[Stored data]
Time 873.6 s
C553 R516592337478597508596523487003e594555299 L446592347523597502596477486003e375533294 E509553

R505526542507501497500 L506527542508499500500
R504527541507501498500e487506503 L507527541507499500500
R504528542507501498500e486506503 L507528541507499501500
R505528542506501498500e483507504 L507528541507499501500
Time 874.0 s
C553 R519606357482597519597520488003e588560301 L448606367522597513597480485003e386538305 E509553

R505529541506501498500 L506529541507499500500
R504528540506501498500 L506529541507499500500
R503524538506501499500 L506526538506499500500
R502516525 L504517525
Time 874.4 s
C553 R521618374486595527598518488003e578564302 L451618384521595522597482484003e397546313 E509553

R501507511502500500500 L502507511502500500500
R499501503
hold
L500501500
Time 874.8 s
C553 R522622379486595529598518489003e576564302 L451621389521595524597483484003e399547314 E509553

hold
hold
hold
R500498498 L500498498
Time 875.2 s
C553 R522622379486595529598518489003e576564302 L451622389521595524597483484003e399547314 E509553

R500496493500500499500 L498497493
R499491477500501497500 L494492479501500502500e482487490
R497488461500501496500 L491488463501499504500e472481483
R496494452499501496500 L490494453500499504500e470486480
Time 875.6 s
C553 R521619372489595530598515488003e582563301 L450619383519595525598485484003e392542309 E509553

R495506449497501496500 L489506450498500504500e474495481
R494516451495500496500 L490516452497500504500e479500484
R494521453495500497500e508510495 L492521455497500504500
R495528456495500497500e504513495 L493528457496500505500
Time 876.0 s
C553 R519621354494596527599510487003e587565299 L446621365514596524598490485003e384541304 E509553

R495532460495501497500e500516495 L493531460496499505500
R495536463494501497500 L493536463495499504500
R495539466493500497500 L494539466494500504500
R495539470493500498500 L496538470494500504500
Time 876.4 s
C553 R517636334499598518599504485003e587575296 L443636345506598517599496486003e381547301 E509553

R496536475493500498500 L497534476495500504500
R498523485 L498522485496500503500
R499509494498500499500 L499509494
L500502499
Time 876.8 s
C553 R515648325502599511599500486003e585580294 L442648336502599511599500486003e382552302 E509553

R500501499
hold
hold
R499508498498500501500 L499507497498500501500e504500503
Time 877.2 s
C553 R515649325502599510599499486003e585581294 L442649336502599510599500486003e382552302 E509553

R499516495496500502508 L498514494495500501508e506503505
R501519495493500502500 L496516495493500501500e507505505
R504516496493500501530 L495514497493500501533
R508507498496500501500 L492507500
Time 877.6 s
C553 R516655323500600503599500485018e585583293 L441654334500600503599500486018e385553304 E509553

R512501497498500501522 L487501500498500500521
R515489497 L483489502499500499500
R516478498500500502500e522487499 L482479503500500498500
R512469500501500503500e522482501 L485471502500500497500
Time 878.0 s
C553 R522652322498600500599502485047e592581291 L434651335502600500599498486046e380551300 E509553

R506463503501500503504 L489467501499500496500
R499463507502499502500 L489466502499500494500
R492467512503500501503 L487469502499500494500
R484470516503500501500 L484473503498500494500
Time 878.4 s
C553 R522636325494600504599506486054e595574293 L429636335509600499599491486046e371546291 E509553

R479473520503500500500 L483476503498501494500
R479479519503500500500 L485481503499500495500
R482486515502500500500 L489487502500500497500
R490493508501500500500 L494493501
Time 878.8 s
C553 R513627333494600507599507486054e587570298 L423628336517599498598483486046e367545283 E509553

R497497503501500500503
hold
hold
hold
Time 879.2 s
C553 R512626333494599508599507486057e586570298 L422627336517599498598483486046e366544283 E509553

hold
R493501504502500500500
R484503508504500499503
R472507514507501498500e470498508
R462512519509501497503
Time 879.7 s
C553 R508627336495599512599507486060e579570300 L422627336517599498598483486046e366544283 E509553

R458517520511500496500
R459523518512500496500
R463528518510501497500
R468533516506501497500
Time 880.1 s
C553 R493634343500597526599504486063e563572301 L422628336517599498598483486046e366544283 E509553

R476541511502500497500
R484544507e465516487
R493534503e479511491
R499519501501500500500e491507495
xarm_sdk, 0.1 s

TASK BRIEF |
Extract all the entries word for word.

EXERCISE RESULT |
Time 873.6 s
C553 R516592337478597508596523487003e594555299 L446592347523597502596477486003e375533294 E509553

R505526542507501497500 L506527542508499500500
R504527541507501498500e487506503 L507527541507499500500
R504528542507501498500e486506503 L507528541507499501500
R505528542506501498500e483507504 L507528541507499501500
Time 874.0 s
C553 R519606357482597519597520488003e588560301 L448606367522597513597480485003e386538305 E509553

R505529541506501498500 L506529541507499500500
R504528540506501498500 L506529541507499500500
R503524538506501499500 L506526538506499500500
R502516525 L504517525
Time 874.4 s
C553 R521618374486595527598518488003e578564302 L451618384521595522597482484003e397546313 E509553

R501507511502500500500 L502507511502500500500
R499501503
hold
L500501500
Time 874.8 s
C553 R522622379486595529598518489003e576564302 L451621389521595524597483484003e399547314 E509553

hold
hold
hold
R500498498 L500498498
Time 875.2 s
C553 R522622379486595529598518489003e576564302 L451622389521595524597483484003e399547314 E509553

R500496493500500499500 L498497493
R499491477500501497500 L494492479501500502500e482487490
R497488461500501496500 L491488463501499504500e472481483
R496494452499501496500 L490494453500499504500e470486480
Time 875.6 s
C553 R521619372489595530598515488003e582563301 L450619383519595525598485484003e392542309 E509553

R495506449497501496500 L489506450498500504500e474495481
R494516451495500496500 L490516452497500504500e479500484
R494521453495500497500e508510495 L492521455497500504500
R495528456495500497500e504513495 L493528457496500505500
Time 876.0 s
C553 R519621354494596527599510487003e587565299 L446621365514596524598490485003e384541304 E509553

R495532460495501497500e500516495 L493531460496499505500
R495536463494501497500 L493536463495499504500
R495539466493500497500 L494539466494500504500
R495539470493500498500 L496538470494500504500
Time 876.4 s
C553 R517636334499598518599504485003e587575296 L443636345506598517599496486003e381547301 E509553

R496536475493500498500 L497534476495500504500
R498523485 L498522485496500503500
R499509494498500499500 L499509494
L500502499
Time 876.8 s
C553 R515648325502599511599500486003e585580294 L442648336502599511599500486003e382552302 E509553

R500501499
hold
hold
R499508498498500501500 L499507497498500501500e504500503
Time 877.2 s
C553 R515649325502599510599499486003e585581294 L442649336502599510599500486003e382552302 E509553

R499516495496500502508 L498514494495500501508e506503505
R501519495493500502500 L496516495493500501500e507505505
R504516496493500501530 L495514497493500501533
R508507498496500501500 L492507500
Time 877.6 s
C553 R516655323500600503599500485018e585583293 L441654334500600503599500486018e385553304 E509553

R512501497498500501522 L487501500498500500521
R515489497 L483489502499500499500
R516478498500500502500e522487499 L482479503500500498500
R512469500501500503500e522482501 L485471502500500497500
Time 878.0 s
C553 R522652322498600500599502485047e592581291 L434651335502600500599498486046e380551300 E509553

R506463503501500503504 L489467501499500496500
R499463507502499502500 L489466502499500494500
R492467512503500501503 L487469502499500494500
R484470516503500501500 L484473503498500494500
Time 878.4 s
C553 R522636325494600504599506486054e595574293 L429636335509600499599491486046e371546291 E509553

R479473520503500500500 L483476503498501494500
R479479519503500500500 L485481503499500495500
R482486515502500500500 L489487502500500497500
R490493508501500500500 L494493501
Time 878.8 s
C553 R513627333494600507599507486054e587570298 L423628336517599498598483486046e367545283 E509553

R497497503501500500503
hold
hold
hold
Time 879.2 s
C553 R512626333494599508599507486057e586570298 L422627336517599498598483486046e366544283 E509553

hold
R493501504502500500500
R484503508504500499503
R472507514507501498500e470498508
R462512519509501497503
Time 879.7 s
C553 R508627336495599512599507486060e579570300 L422627336517599498598483486046e366544283 E509553

R458517520511500496500
R459523518512500496500
R463528518510501497500
R468533516506501497500
Time 880.1 s
C553 R493634343500597526599504486063e563572301 L422628336517599498598483486046e366544283 E509553

R476541511502500497500
R484544507e465516487
R493534503e479511491
R499519501501500500500e491507495
xarm_sdk, 0.1 s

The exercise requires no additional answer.